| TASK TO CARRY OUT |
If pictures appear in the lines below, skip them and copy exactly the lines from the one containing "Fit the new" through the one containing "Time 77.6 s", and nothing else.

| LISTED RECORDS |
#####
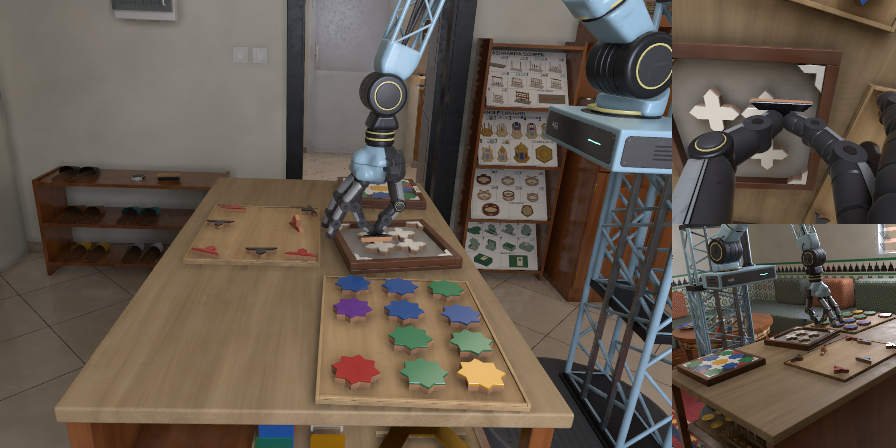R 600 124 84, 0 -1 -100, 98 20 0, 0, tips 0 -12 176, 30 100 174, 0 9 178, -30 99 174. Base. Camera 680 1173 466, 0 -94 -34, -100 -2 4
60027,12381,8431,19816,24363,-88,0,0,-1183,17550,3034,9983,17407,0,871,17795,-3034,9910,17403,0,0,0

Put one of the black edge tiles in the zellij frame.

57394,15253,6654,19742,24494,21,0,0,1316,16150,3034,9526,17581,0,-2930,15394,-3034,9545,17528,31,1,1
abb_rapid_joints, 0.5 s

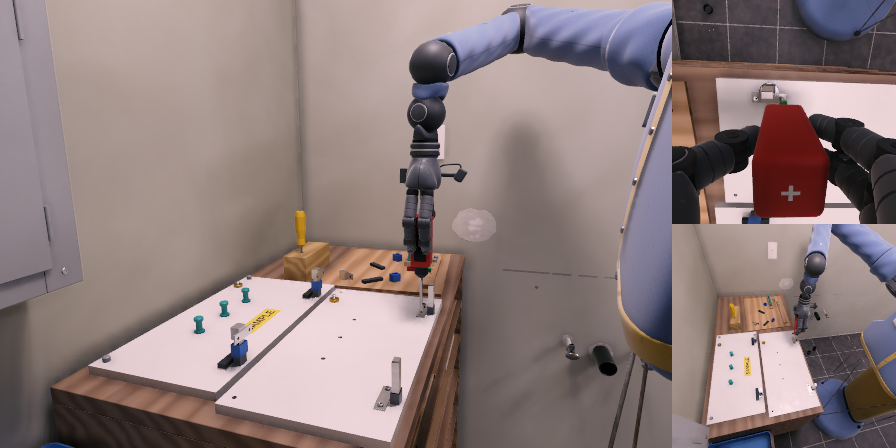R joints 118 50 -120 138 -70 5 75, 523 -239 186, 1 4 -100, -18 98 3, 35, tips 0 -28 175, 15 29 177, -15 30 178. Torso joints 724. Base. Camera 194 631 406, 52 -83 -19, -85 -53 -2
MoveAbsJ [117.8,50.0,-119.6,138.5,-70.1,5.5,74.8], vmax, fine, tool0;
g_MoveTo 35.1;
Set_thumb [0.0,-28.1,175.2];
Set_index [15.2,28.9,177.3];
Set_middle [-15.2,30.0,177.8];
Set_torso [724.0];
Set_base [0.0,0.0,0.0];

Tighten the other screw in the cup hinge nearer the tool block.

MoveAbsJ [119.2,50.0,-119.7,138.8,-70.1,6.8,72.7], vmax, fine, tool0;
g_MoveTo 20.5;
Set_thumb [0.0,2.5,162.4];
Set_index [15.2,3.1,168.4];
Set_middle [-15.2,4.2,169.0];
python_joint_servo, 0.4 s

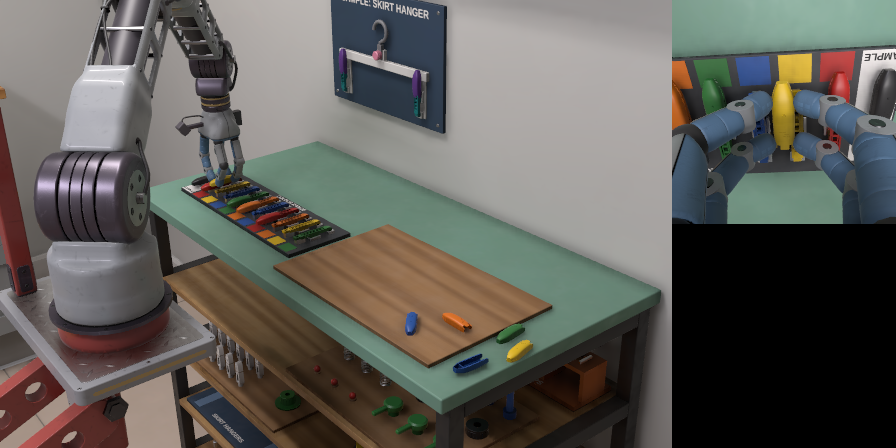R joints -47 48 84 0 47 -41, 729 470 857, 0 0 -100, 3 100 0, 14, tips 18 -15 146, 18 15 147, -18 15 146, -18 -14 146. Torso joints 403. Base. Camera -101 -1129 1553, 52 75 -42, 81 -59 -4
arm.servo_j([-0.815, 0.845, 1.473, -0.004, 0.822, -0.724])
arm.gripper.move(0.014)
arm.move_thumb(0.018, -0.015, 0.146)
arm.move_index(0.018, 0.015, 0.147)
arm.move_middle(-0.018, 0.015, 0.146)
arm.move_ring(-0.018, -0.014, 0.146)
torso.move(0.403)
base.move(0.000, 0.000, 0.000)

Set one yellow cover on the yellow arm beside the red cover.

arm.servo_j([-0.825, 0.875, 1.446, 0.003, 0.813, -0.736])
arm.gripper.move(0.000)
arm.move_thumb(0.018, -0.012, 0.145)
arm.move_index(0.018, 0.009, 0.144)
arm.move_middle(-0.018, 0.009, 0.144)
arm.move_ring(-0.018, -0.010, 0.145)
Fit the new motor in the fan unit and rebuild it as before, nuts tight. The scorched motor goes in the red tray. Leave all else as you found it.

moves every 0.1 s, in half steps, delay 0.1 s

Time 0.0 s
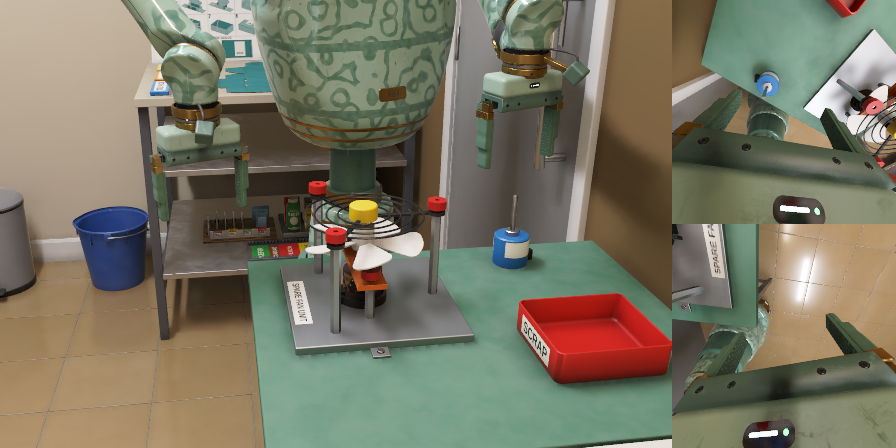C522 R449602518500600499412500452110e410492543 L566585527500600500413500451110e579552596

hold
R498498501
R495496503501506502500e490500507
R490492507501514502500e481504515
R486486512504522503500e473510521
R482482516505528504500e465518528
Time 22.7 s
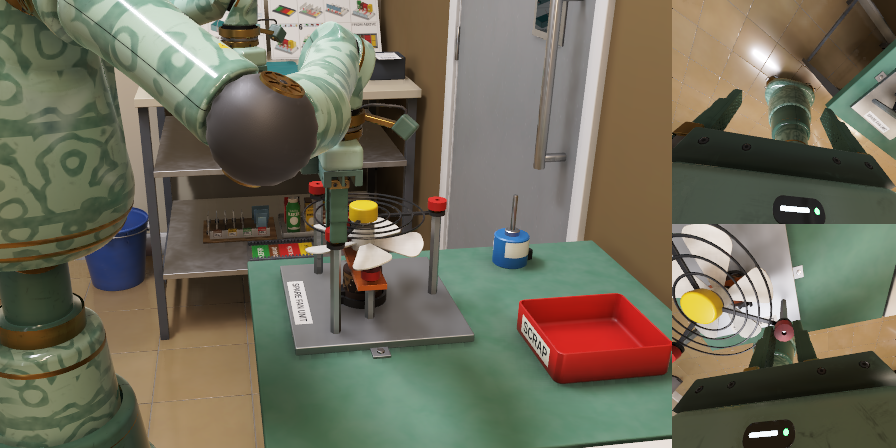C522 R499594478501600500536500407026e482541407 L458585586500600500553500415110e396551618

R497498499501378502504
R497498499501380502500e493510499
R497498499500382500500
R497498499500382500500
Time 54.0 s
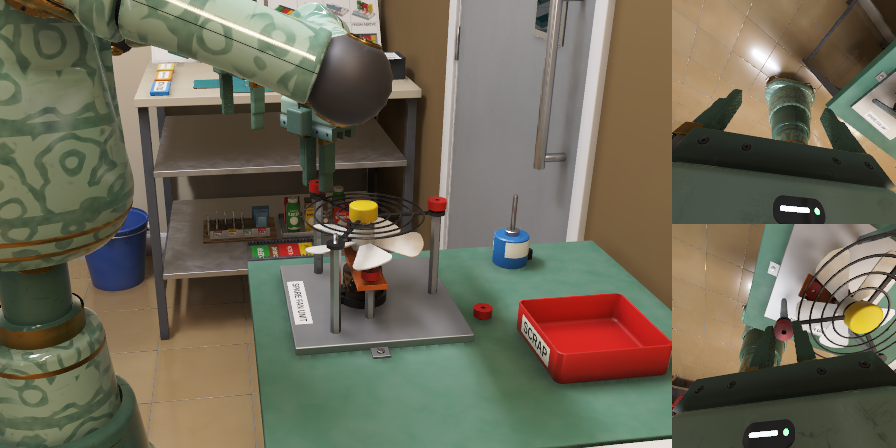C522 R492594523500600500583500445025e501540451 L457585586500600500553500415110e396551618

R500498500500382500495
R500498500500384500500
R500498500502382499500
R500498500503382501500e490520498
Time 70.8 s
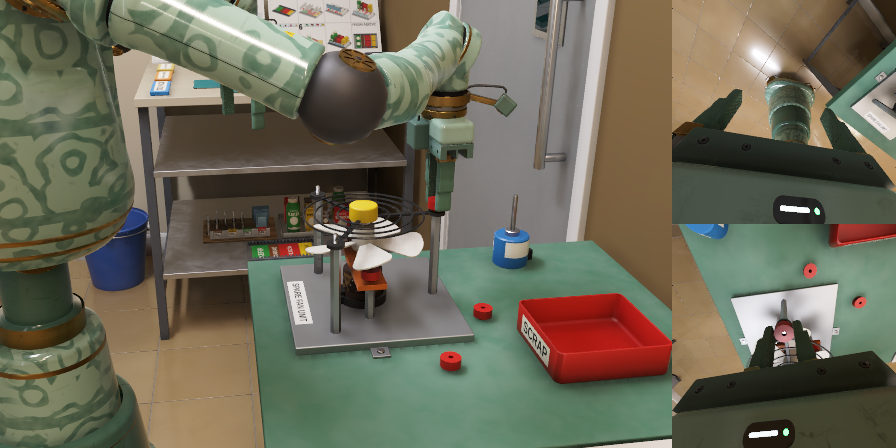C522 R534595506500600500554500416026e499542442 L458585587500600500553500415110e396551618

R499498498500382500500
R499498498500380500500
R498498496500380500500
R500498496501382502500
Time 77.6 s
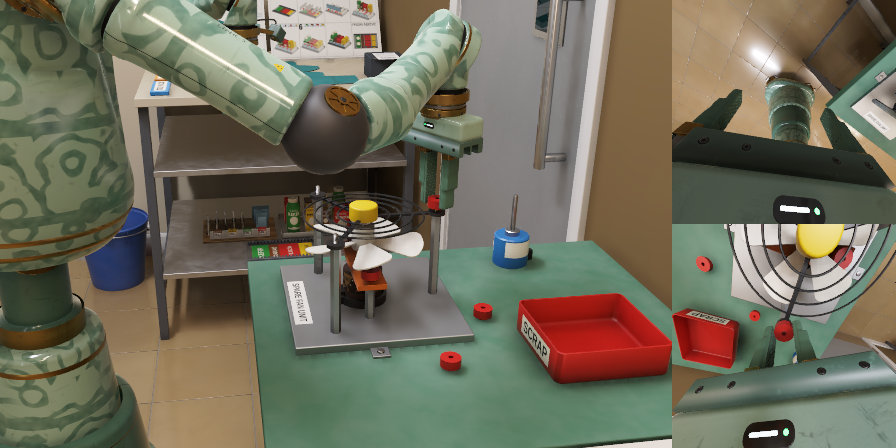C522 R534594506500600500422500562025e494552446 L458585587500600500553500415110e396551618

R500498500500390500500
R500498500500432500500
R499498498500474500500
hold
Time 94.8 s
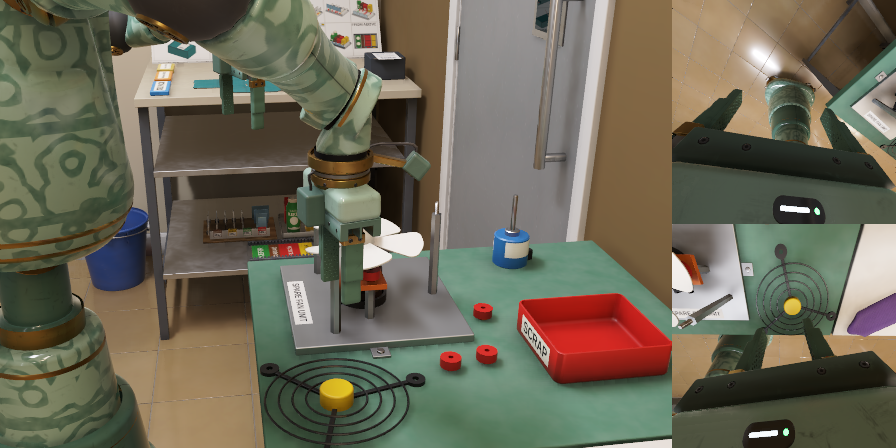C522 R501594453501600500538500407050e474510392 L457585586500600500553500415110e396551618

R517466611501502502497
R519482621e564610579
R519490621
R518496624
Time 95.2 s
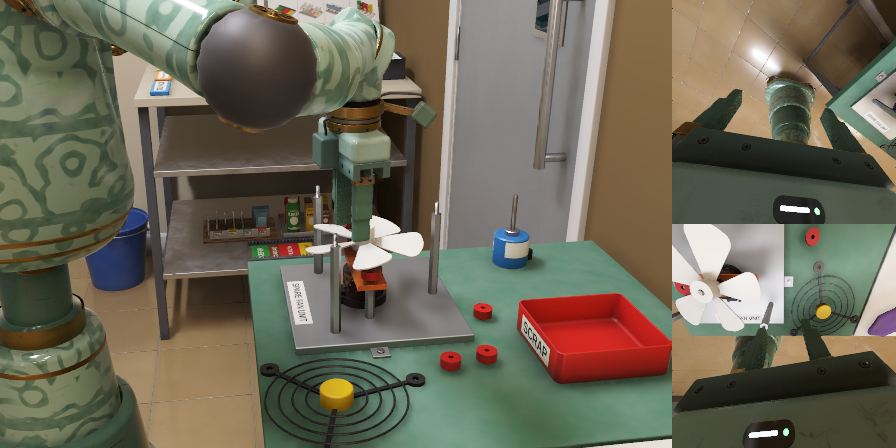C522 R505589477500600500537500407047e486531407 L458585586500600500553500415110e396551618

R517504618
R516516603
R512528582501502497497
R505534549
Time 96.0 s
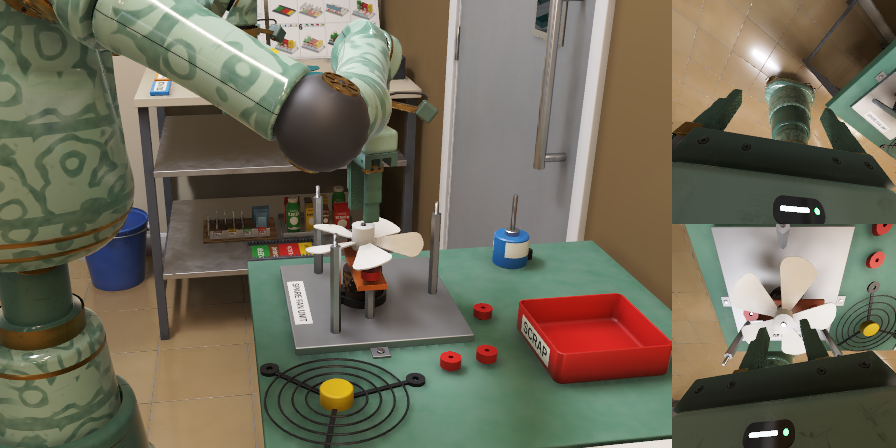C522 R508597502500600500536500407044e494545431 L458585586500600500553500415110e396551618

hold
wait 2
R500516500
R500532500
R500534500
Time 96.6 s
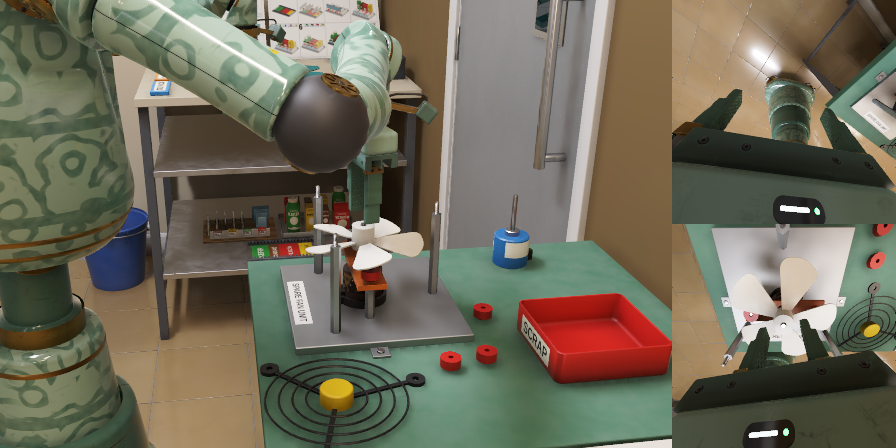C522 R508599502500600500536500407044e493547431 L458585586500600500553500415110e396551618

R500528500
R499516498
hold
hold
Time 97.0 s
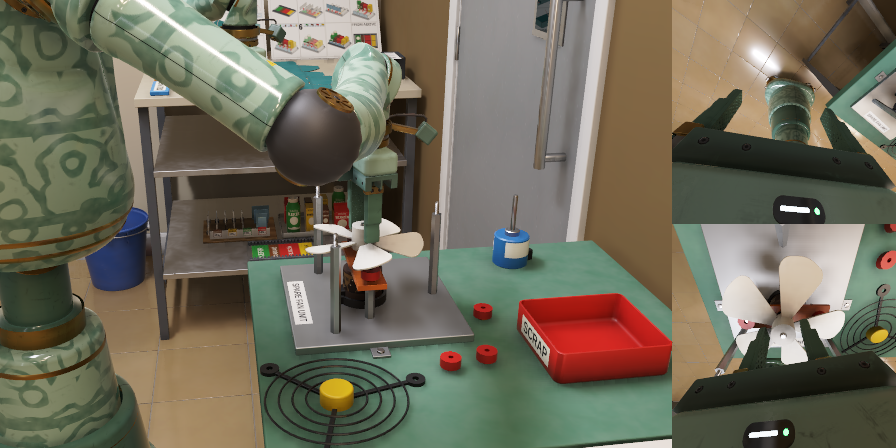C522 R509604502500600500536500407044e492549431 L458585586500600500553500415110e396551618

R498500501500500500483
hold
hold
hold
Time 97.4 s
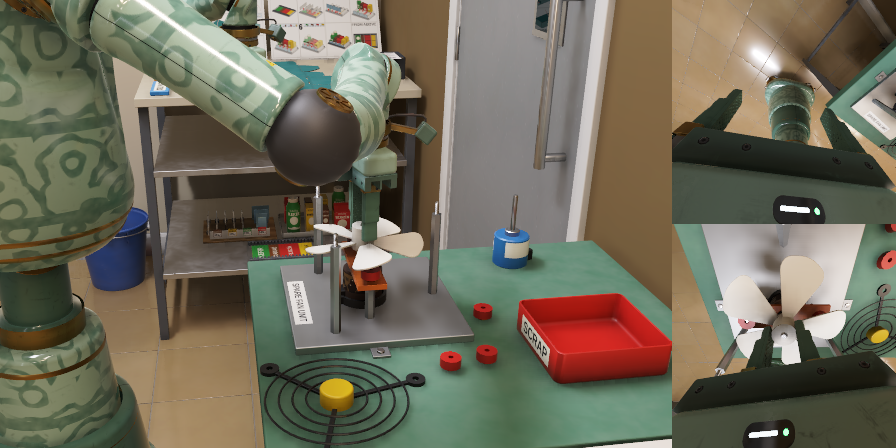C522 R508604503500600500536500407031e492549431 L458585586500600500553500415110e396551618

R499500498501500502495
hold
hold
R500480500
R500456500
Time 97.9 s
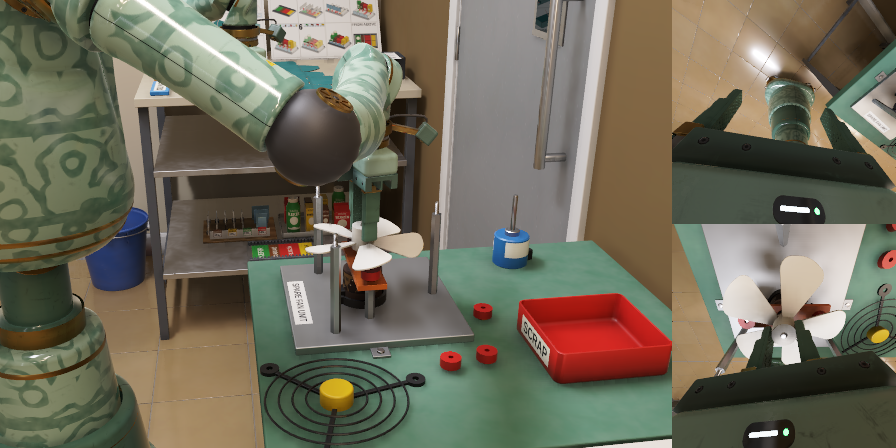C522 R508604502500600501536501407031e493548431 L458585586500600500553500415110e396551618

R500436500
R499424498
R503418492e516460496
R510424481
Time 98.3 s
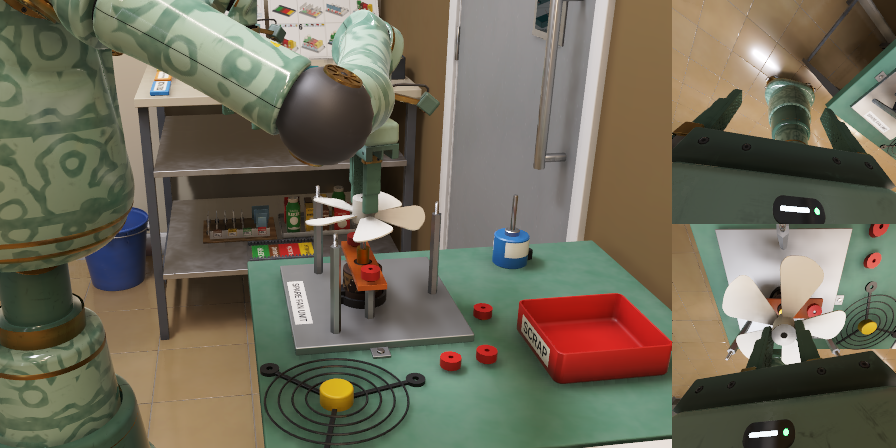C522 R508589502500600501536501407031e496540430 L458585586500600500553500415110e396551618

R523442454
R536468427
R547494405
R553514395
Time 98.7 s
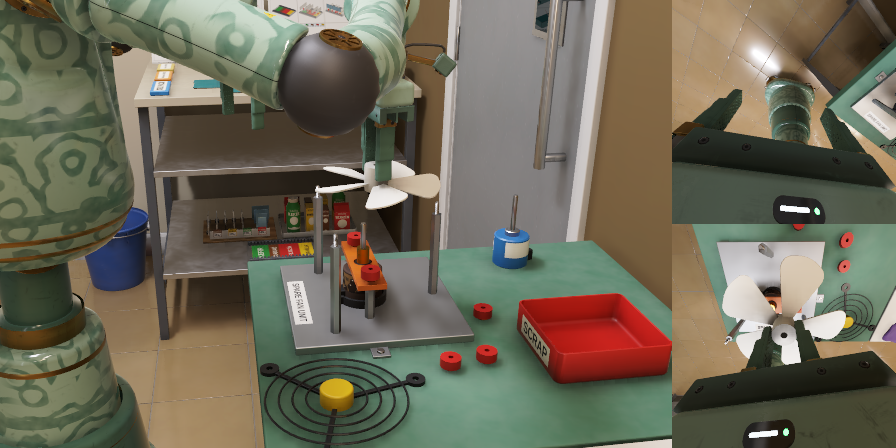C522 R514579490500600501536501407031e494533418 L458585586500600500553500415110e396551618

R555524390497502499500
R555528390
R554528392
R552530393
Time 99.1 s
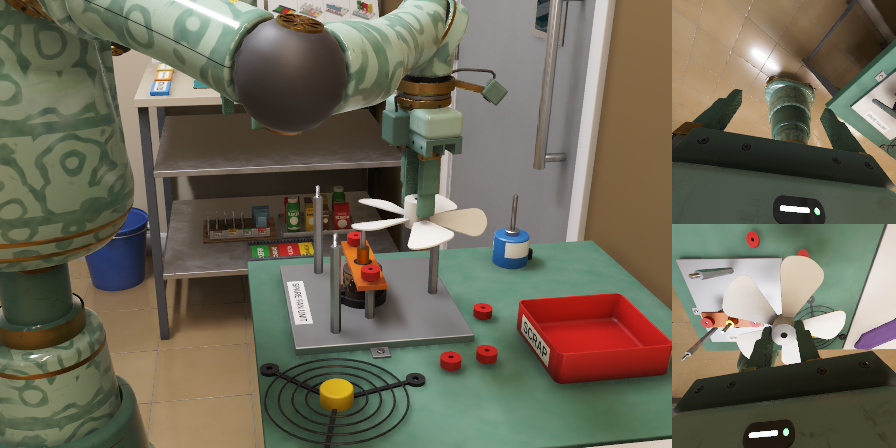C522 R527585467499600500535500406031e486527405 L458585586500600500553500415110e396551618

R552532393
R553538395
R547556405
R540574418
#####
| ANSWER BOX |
Fit the new motor in the fan unit and rebuild it as before, nuts tight. The scorched motor goes in the red tray. Leave all else as you found it.

moves every 0.1 s, in half steps, delay 0.1 s

Time 0.0 s
C522 R449602518500600499412500452110e410492543 L566585527500600500413500451110e579552596

hold
R498498501
R495496503501506502500e490500507
R490492507501514502500e481504515
R486486512504522503500e473510521
R482482516505528504500e465518528
Time 22.7 s
C522 R499594478501600500536500407026e482541407 L458585586500600500553500415110e396551618

R497498499501378502504
R497498499501380502500e493510499
R497498499500382500500
R497498499500382500500
Time 54.0 s
C522 R492594523500600500583500445025e501540451 L457585586500600500553500415110e396551618

R500498500500382500495
R500498500500384500500
R500498500502382499500
R500498500503382501500e490520498
Time 70.8 s
C522 R534595506500600500554500416026e499542442 L458585587500600500553500415110e396551618

R499498498500382500500
R499498498500380500500
R498498496500380500500
R500498496501382502500
Time 77.6 s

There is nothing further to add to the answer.